(569l) De Novo Molecular Design with Graph-Based Evolutionary Algorithm Considering Multi-Dimensional Constraints

Authors: 
Herring, III, R., Auburn University
Eden, M. R., Auburn University
Li, P., Auburn University

The area of computer-aided molecular design has greatly influenced the rate and cost at which novel chemicals with desired attributes have been identified. As such, great effort has been invested in new methodologies which allow for the solution of larger and more complex problems of this nature. The application of evolutionary algorithms is one such technique which has shown promise in the solution of large combinatorial, and highly non-linear molecular design problems. The typical approach begins with a population of randomly generated individuals and the more fit members are stochastically selected to undergo computational analogues of natural recombination and mutation.
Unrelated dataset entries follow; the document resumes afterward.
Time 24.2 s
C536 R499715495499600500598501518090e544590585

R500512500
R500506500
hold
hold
This process is iterative until the resultant population possesses the desired attributes, which could be evaluated with existing quantitative structure property (activity) relationships (QSPR’s) or other types of property models.
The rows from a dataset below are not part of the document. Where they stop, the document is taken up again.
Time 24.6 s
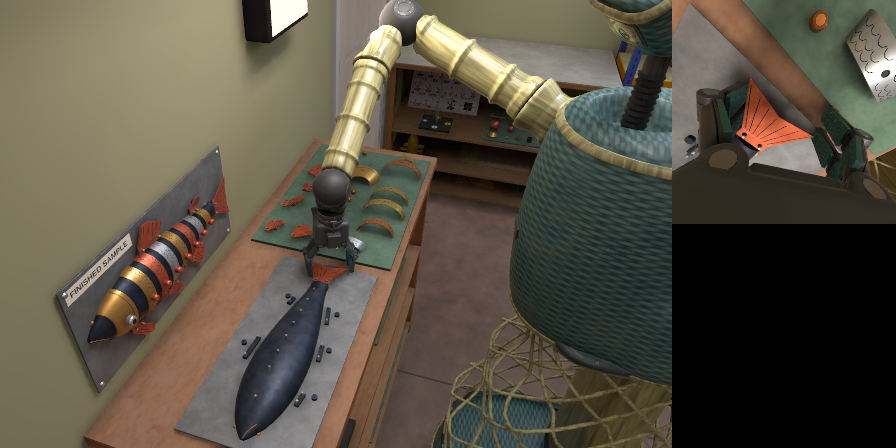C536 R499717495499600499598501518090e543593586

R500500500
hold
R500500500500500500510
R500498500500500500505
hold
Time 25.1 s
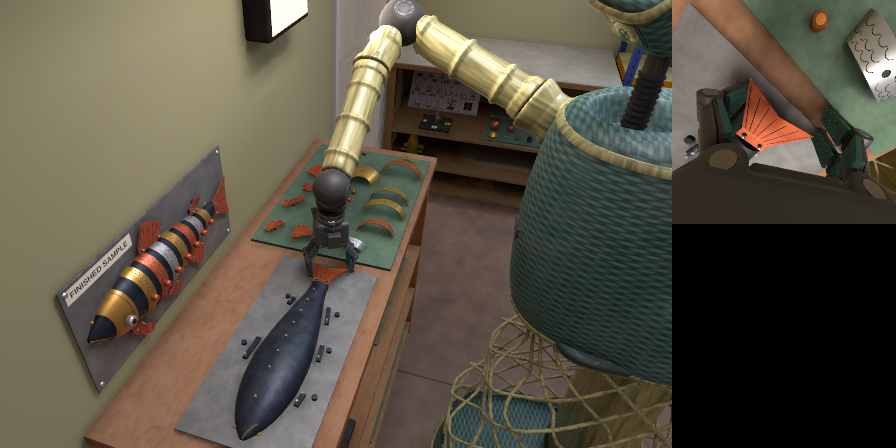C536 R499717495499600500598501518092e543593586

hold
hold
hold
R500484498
It has been shown that many molecular properties or attributes are often best characterized by a combination of descriptors with varying dimensionality. This could, for example, include a combination of graph theoretical two-dimensional descriptors, such as the chi connectivity index, along with three-dimensional descriptors, which capture important spatial characteristics. The inverse solution to property models of this nature, which entails identifying candidate molecular structures with the desired properties as defined by the given model, is often highly non-linear in nature. In addition, the use of molecular fragments, as often practiced in the de novo design of novel structures, can lead to a combinatorially large search space which becomes intractable for exhaustive solution techniques. The application of an evolutionary algorithm provides a powerful method for the solution of these types of molecular design problems in which there are often multiple objective constraints with high computational complexity and a large search space.
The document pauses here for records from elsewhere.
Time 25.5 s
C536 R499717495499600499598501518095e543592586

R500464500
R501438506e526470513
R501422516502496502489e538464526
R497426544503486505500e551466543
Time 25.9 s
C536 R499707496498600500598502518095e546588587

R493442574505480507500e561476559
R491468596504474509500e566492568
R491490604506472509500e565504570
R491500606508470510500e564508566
This approach utilizes a fragment based descriptor known as the Signature descriptor, which is represented as a molecular graph, as building blocks to generate candidate solutions. The nature of signature descriptors allows for control over the desired chemical search space as well as convenient reconstruction of the resultant molecular graphs. This descriptor has proven useful in the solution of problems with topological constraints and has recently been extended to tackle problems of higher dimensionality, including three dimensional as well as four dimensional (conformational ensemble) constraints. The graph-based operators necessary for such an approach will be outlined as well as exemplified through a case study which will highlight the advantages of this algorithm.